Our synopses give away the plot in full, including surprise twists.

Port Liac, Cornwall, the present. Amateur gardener Grace Trevethan discovers her deceased husband John ran up debts without her knowledge and had a mistress, China. She makes her gardener Matthew redundant, but this isn't enough to stop Quentin, a London-based businessman, from threatening to repossess her cottage. Grace suggests a business proposition to Matthew, a casual pot smoker: they will grow marijuana in her greenhouse and sell the harvest to drug dealers. Matthew agrees. Promising Matthew's pregnant partner Nicky she will keep Matthew out of trouble, Grace goes to London to sell the drugs. Her attempts to sell a sample on the street land her in jail. China bails her out and introduces Grace to drug-dealer Vince, who reluctantly takes her to French crime-boss Jacques, a potential buyer. Aware of a mutual attraction, Grace strikes a bargain with Jacques.

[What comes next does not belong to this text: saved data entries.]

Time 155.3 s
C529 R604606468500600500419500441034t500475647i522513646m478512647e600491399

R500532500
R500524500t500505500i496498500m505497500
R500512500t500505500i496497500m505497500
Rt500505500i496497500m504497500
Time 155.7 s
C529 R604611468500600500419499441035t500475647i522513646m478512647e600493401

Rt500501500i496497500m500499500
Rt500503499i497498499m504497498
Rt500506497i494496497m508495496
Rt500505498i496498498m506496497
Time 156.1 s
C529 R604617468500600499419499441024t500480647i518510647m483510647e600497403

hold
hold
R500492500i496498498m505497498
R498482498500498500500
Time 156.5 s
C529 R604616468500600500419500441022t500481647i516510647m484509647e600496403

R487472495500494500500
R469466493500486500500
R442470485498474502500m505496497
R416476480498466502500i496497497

Jacques' thuggish associate follows Grace to Port Liac. As Grace harvests the marijuana, Quentin arrives to stake his claim on the house. Mistaking Jacques' henchman for a poacher, local policeman Alfred follows him to Grace's house and discovers her stockpile of weed. He advises her to destroy it before more police arrive. Grace burns the weed. Some time later, Grace is a successful novelist, married to Jacques.

Review

The best thing about Saving Grace is the trouble the film-makers went to in order to ensure the authenticity of Grace's marijuana plants. The producers actually secured permission to get hold of all this gear from the Ministry of Agriculture. While a film as casually pro-soft drugs as this isn't likely to earn a commendation from Home Secretary Jack Straw, it says something for Saving Grace's innocuous charm that the producers gained Crown dispensation in the first place. It's hard, for instance, to imagine Donald Cammell making a similar approach when he shot Performance (1970).

In fact, the comparison with Performance isn't too ludicrous. Saving Grace's final sequence - where the police, Jacques' henchmen and a couple of old dears from the Womens' Institute fall under the influence of Grace's dope, disrobe and run naked through her garden - does suggest a suburban spin on Performance's assault on established conventions. Except, like everything else in this film, this rather strained scene is less a moment of pure carnival, deliriously upturning codes of normality, than an innocent bit of fun. It's certainly no more shocking than when real-life WI members went nude and were photographed last year to shake up their organisation's rather stuffy reputation.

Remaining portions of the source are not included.